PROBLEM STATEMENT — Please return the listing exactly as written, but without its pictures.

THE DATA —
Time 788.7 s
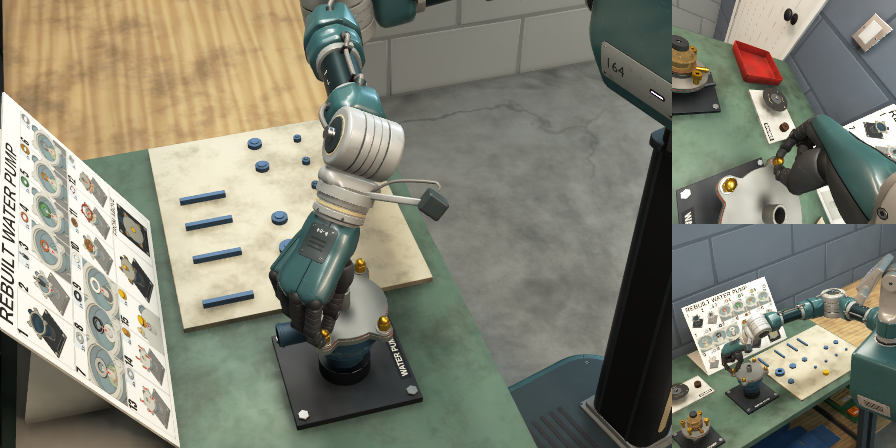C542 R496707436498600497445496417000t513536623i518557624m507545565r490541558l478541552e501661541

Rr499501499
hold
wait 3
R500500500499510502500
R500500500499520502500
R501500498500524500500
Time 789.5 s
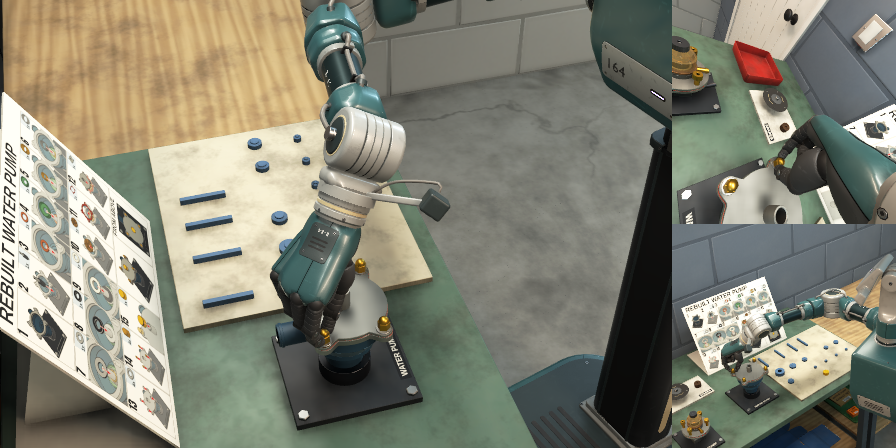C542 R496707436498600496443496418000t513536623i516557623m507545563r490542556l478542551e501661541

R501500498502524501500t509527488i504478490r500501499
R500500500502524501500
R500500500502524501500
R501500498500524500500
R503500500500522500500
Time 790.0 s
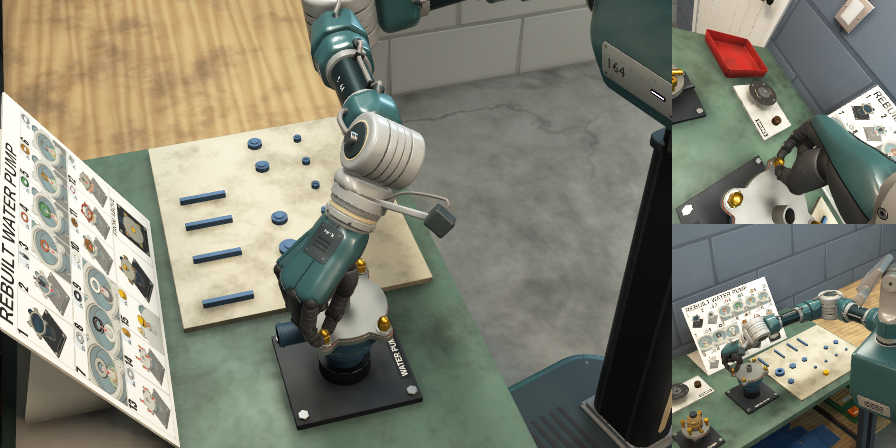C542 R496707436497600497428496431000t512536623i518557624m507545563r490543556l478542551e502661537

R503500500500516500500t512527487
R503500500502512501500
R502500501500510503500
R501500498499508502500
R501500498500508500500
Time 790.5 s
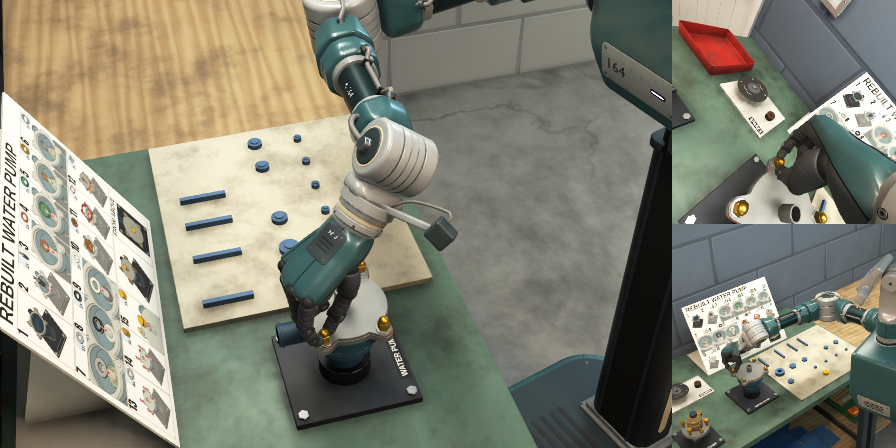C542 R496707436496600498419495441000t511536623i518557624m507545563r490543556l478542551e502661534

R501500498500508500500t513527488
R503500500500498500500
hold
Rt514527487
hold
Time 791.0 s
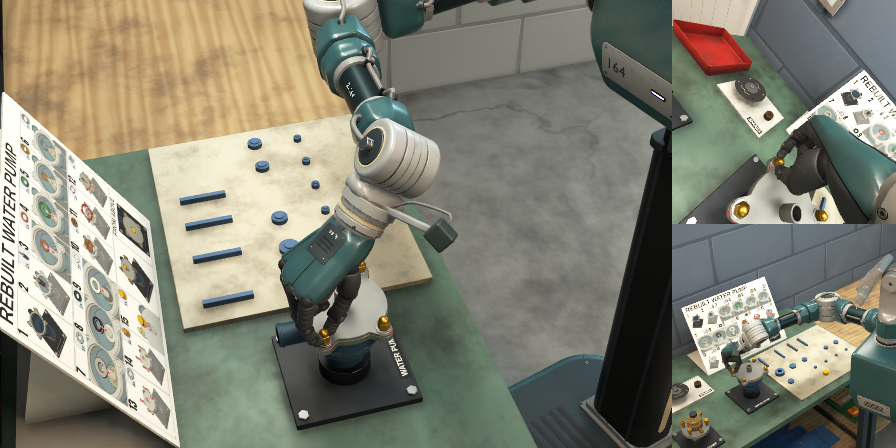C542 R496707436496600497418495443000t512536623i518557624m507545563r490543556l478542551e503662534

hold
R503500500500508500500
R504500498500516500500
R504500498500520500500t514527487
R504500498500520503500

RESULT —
Time 788.7 s
C542 R496707436498600497445496417000t513536623i518557624m507545565r490541558l478541552e501661541

Rr499501499
hold
wait 3
R500500500499510502500
R500500500499520502500
R501500498500524500500
Time 789.5 s
C542 R496707436498600496443496418000t513536623i516557623m507545563r490542556l478542551e501661541

R501500498502524501500t509527488i504478490r500501499
R500500500502524501500
R500500500502524501500
R501500498500524500500
R503500500500522500500
Time 790.0 s
C542 R496707436497600497428496431000t512536623i518557624m507545563r490543556l478542551e502661537

R503500500500516500500t512527487
R503500500502512501500
R502500501500510503500
R501500498499508502500
R501500498500508500500
Time 790.5 s
C542 R496707436496600498419495441000t511536623i518557624m507545563r490543556l478542551e502661534

R501500498500508500500t513527488
R503500500500498500500
hold
Rt514527487
hold
Time 791.0 s
C542 R496707436496600497418495443000t512536623i518557624m507545563r490543556l478542551e503662534

hold
R503500500500508500500
R504500498500516500500
R504500498500520500500t514527487
R504500498500520503500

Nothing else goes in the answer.